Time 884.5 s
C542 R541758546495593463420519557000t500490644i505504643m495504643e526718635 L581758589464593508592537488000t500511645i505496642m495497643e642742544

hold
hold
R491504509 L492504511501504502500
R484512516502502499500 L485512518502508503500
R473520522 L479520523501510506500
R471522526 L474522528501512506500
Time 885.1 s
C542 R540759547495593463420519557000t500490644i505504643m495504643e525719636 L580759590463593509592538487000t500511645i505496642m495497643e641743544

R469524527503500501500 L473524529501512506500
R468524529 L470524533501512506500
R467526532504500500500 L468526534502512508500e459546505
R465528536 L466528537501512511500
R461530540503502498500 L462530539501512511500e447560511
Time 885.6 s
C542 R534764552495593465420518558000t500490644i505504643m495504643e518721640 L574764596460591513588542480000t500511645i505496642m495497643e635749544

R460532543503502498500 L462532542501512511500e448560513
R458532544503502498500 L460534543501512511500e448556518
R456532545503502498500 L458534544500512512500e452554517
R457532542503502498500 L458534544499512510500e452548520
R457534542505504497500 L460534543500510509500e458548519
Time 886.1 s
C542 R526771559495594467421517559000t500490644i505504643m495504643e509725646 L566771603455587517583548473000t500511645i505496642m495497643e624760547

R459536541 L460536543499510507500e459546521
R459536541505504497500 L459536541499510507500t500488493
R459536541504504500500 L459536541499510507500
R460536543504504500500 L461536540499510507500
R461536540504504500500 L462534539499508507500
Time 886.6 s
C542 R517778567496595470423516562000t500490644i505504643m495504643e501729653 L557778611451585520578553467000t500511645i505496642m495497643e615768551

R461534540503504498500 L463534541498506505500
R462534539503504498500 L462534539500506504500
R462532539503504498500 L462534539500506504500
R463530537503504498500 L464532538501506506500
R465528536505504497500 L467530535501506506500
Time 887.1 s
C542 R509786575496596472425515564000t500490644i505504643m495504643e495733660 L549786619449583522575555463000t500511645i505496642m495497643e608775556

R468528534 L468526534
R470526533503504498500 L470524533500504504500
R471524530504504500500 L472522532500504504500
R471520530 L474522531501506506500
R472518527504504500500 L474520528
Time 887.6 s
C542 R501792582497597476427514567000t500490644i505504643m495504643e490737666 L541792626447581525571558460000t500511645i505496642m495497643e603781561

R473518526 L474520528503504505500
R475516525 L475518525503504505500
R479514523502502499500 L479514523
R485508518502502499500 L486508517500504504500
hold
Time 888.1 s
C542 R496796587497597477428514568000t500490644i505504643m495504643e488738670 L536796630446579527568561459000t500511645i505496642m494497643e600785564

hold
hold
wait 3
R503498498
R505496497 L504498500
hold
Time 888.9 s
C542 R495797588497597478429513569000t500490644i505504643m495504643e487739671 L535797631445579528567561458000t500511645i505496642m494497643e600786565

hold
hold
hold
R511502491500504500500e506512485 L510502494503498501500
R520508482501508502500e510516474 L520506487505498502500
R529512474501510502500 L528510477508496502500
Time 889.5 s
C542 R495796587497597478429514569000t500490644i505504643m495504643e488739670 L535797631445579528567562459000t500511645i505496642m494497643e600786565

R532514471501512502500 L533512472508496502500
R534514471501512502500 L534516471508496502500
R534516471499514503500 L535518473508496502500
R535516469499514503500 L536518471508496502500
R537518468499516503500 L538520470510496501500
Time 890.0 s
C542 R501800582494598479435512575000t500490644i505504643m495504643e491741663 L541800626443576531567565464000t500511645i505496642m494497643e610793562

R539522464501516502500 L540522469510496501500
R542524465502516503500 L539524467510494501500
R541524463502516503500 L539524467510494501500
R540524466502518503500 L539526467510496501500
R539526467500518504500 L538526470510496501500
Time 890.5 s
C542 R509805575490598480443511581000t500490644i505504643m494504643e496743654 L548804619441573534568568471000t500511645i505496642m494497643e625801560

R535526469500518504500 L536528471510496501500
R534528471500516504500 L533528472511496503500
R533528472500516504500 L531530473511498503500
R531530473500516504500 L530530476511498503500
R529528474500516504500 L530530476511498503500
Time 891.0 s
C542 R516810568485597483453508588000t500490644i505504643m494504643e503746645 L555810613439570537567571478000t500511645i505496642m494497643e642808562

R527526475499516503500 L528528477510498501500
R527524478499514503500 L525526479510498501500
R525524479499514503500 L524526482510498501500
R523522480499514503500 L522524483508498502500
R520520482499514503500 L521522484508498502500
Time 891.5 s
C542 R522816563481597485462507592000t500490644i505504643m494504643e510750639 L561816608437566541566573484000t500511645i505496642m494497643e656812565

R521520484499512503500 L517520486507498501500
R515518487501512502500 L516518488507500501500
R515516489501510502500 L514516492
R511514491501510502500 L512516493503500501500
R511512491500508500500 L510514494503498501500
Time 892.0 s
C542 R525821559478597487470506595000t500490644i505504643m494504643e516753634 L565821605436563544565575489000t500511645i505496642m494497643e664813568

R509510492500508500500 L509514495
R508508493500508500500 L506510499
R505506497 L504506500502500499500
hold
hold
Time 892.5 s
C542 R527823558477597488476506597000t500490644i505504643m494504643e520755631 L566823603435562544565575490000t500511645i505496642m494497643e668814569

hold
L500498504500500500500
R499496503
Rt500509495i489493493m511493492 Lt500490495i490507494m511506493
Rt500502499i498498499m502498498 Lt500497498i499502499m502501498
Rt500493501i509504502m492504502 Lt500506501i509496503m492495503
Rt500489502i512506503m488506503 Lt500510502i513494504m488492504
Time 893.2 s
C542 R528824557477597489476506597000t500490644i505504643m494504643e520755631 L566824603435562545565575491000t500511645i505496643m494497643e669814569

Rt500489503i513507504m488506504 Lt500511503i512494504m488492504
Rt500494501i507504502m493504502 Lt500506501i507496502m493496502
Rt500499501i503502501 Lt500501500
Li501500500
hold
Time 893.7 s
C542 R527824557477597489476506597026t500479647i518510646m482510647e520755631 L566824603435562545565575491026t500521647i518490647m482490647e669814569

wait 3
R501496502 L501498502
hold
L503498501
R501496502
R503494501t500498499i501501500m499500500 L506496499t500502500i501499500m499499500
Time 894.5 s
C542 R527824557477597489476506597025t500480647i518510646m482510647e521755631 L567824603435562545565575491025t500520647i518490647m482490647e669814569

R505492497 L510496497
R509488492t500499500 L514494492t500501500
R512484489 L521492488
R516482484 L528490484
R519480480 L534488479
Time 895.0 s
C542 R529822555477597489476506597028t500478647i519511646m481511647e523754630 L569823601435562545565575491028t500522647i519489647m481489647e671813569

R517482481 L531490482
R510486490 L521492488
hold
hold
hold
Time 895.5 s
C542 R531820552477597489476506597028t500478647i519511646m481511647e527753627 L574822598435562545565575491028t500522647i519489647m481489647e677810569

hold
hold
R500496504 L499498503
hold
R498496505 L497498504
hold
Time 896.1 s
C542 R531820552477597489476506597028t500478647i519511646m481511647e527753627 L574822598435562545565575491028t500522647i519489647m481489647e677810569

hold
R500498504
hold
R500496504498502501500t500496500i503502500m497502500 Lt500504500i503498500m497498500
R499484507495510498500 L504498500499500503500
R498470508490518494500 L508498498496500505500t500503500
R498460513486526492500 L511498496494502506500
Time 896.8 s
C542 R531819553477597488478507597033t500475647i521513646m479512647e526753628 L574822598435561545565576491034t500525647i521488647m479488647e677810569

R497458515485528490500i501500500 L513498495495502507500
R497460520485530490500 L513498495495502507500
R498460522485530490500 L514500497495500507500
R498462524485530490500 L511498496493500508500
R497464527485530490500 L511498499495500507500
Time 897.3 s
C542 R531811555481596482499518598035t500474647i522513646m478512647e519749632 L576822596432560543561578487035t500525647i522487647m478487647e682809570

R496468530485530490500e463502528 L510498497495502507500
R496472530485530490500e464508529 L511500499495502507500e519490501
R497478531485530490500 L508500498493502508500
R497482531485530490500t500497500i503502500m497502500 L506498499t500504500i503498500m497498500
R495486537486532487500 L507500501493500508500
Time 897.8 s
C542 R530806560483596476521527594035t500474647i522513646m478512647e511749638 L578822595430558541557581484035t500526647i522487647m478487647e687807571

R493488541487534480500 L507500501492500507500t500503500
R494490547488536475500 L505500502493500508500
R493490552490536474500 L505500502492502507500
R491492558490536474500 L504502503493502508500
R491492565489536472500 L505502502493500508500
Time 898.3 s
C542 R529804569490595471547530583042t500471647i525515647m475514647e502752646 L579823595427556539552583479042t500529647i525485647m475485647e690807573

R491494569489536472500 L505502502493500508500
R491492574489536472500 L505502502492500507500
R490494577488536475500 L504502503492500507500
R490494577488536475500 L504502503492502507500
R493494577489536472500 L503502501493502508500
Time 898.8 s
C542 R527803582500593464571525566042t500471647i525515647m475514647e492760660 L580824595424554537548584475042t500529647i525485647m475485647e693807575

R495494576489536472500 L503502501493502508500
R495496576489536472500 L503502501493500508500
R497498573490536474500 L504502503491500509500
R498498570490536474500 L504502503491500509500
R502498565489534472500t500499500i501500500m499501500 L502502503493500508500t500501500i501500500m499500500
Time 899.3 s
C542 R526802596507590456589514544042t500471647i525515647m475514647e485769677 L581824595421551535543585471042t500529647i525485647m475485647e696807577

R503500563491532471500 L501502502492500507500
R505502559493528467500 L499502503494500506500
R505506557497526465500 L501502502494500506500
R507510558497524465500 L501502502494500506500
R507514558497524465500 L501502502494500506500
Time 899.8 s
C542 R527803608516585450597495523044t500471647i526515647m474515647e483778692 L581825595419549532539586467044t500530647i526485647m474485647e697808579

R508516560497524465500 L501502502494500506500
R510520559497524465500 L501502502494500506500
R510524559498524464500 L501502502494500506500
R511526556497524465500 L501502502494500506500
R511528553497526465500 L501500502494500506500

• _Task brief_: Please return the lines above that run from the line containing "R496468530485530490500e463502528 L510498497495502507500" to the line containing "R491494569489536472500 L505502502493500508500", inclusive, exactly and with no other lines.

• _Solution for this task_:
R496468530485530490500e463502528 L510498497495502507500
R496472530485530490500e464508529 L511500499495502507500e519490501
R497478531485530490500 L508500498493502508500
R497482531485530490500t500497500i503502500m497502500 L506498499t500504500i503498500m497498500
R495486537486532487500 L507500501493500508500
Time 897.8 s
C542 R530806560483596476521527594035t500474647i522513646m478512647e511749638 L578822595430558541557581484035t500526647i522487647m478487647e687807571

R493488541487534480500 L507500501492500507500t500503500
R494490547488536475500 L505500502493500508500
R493490552490536474500 L505500502492502507500
R491492558490536474500 L504502503493502508500
R491492565489536472500 L505502502493500508500
Time 898.3 s
C542 R529804569490595471547530583042t500471647i525515647m475514647e502752646 L579823595427556539552583479042t500529647i525485647m475485647e690807573

R491494569489536472500 L505502502493500508500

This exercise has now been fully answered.